Graphic image depicting a battery built using magnetic field orientation of electrode components. Image Credit: University of Texas at Austin. Click the press release link for the largest view.
The result is an electrode that could potentially facilitate twice the range on a single charge for an electric vehicle, compared with a battery using an existing commercial electrode.
Guihua Yu, a professor in UT Austin’s Walker Department of Mechanical Engineering and Texas Materials Institute explained, “Two-dimensional materials are commonly believed as a promising candidate for high-rate energy storage applications because it only needs to be several nanometers thick for rapid charge transport. However, for thick-electrode-design-based next-generation, high-energy batteries, the restacking of nanosheets as building blocks can cause significant bottlenecks in charge transport, leading to difficulty in achieving both high energy and fast charging.”
The key to the discovery, published in the Proceedings of the National Academy of Sciences, uses thin two-dimensional materials as the building blocks of the electrode, stacking them to create thickness and then using a magnetic field to manipulate their orientations. The research team used commercially available magnets during the fabrication process to arrange the two-dimensional materials in a vertical alignment, creating a fast lane for ions to travel through the electrode.

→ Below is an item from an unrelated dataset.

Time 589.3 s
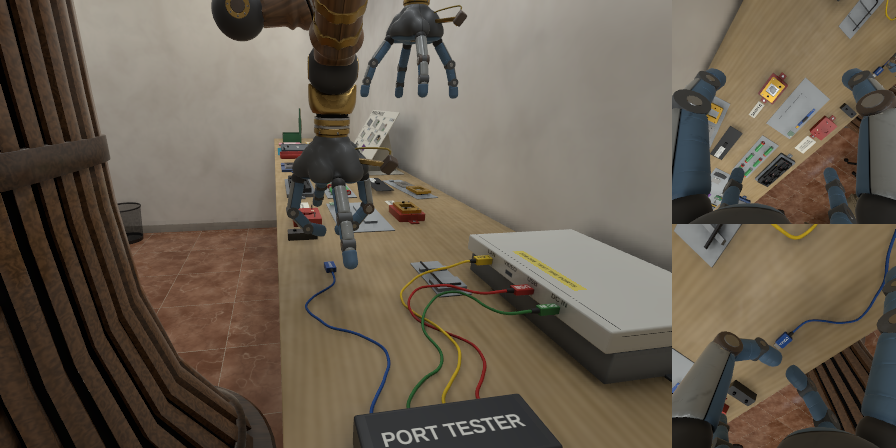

Typically, thicker electrodes force the ions to travel longer distances to move through the battery, which leads to slower charging time. The typical horizontal alignment of the layers of material that make up the electrode force the ions to snake back and forth.

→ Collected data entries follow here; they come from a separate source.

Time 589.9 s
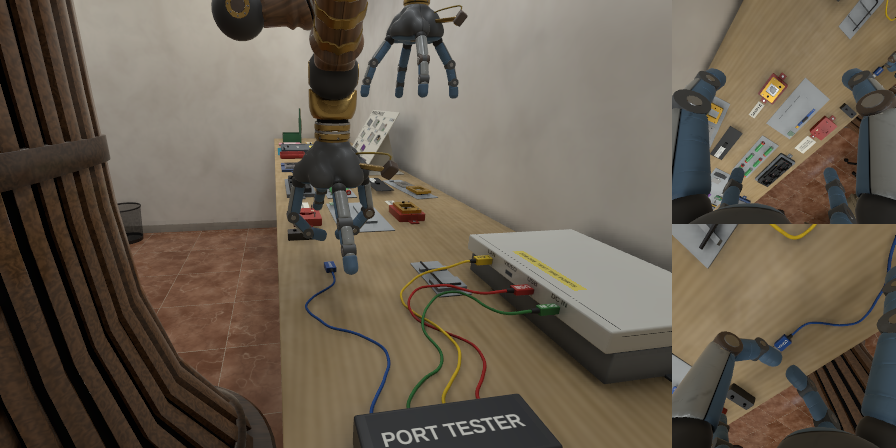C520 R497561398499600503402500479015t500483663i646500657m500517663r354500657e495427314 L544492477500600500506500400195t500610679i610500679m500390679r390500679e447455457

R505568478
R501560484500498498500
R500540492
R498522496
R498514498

Zhengyu Ju, a graduate student in Yu’s research group who is leading this project said, “Our electrode shows superior electrochemical performance partially due to the high mechanical strength, high electrical conductivity, and facilitated lithium-ion transport thanks to the unique architecture we designed.”
In addition to comparing their electrode with a commercial electrode, they also fabricated a horizontally arranged electrode using the same materials for experimental control purposes. They were able to recharge the vertical thick electrode to 50% energy level in 30 minutes, compared with 2 hours and 30 minutes with the horizontal electrode.
The researchers emphasized they are early in their work in this area. They looked at just a single type of battery electrode in this research.
The team’s goal is to generalize their methodology of vertically organized electrode layers to apply it to different types of electrodes using other materials. This could help the technique become more widely adopted in industry, so it could enable future fast-charging yet high-energy batteries that power electric vehicles.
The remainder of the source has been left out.